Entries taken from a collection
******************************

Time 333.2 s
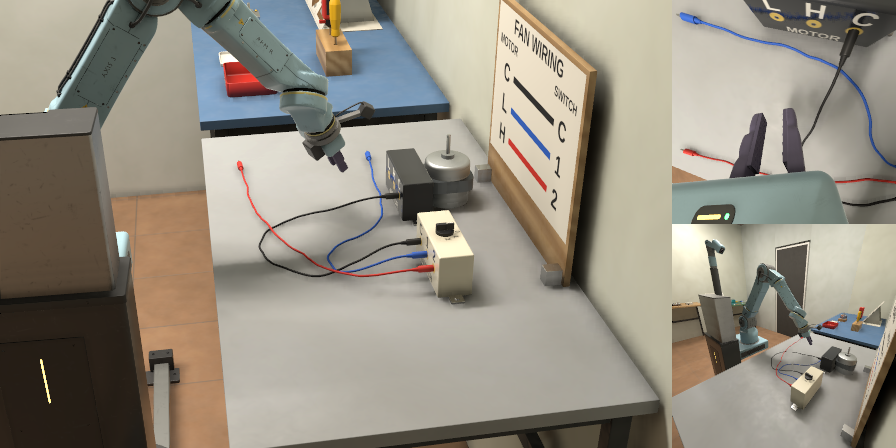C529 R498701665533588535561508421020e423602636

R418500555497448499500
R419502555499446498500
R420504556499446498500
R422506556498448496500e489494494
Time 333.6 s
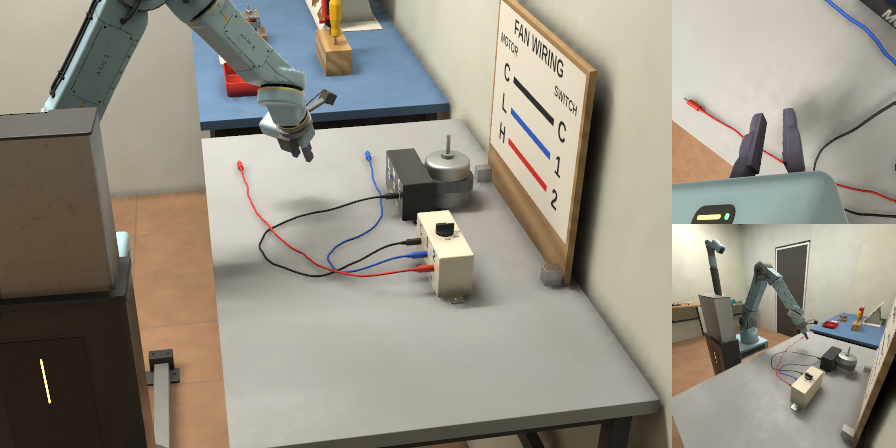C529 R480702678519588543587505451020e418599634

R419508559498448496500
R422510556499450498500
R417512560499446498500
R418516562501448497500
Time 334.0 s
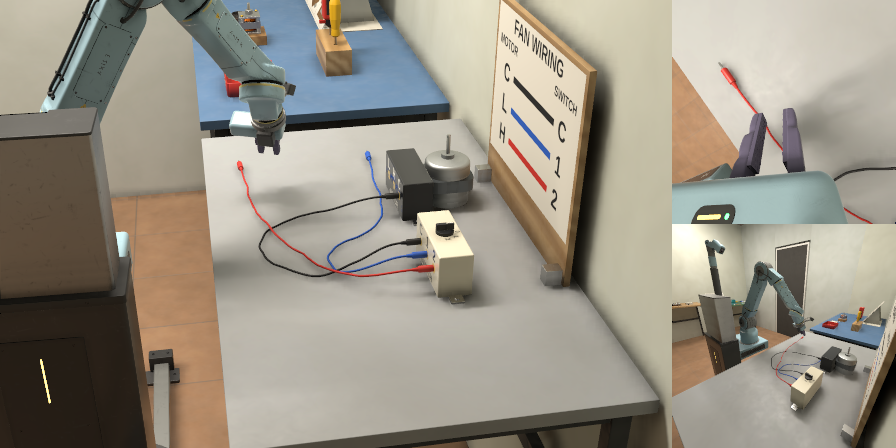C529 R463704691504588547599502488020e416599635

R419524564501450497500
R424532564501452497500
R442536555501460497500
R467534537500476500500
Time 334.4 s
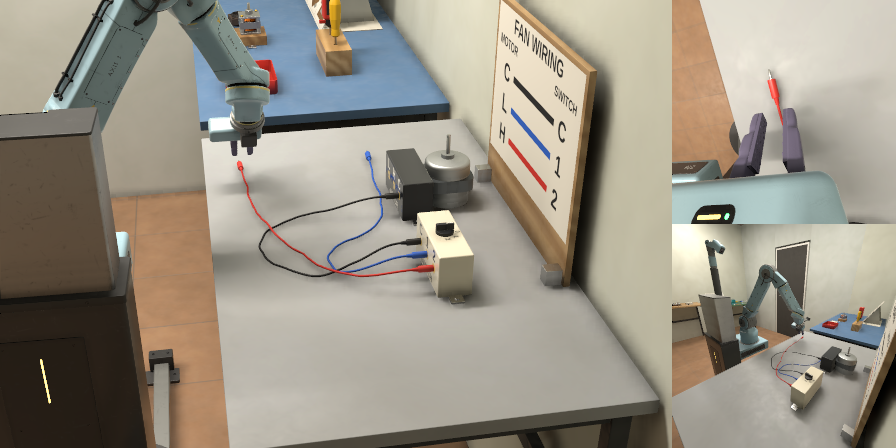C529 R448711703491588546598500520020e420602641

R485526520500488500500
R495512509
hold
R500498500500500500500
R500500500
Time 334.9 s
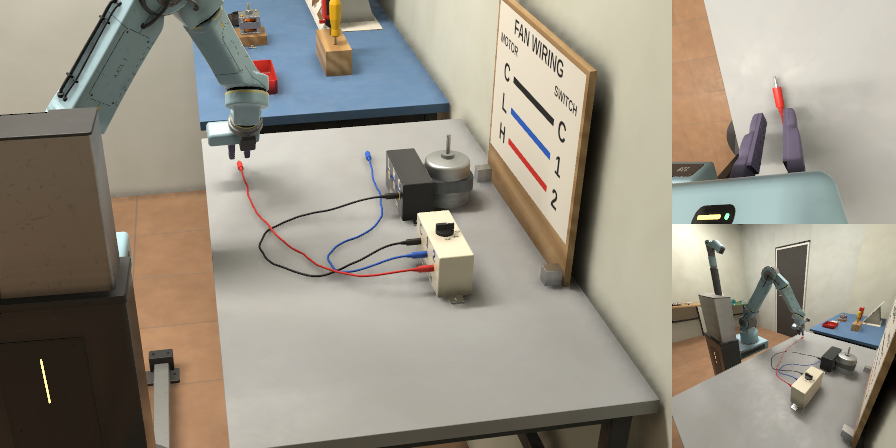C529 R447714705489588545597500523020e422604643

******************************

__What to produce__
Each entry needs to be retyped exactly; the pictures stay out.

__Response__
Time 333.2 s
C529 R498701665533588535561508421020e423602636

R418500555497448499500
R419502555499446498500
R420504556499446498500
R422506556498448496500e489494494
Time 333.6 s
C529 R480702678519588543587505451020e418599634

R419508559498448496500
R422510556499450498500
R417512560499446498500
R418516562501448497500
Time 334.0 s
C529 R463704691504588547599502488020e416599635

R419524564501450497500
R424532564501452497500
R442536555501460497500
R467534537500476500500
Time 334.4 s
C529 R448711703491588546598500520020e420602641

R485526520500488500500
R495512509
hold
R500498500500500500500
R500500500
Time 334.9 s
C529 R447714705489588545597500523020e422604643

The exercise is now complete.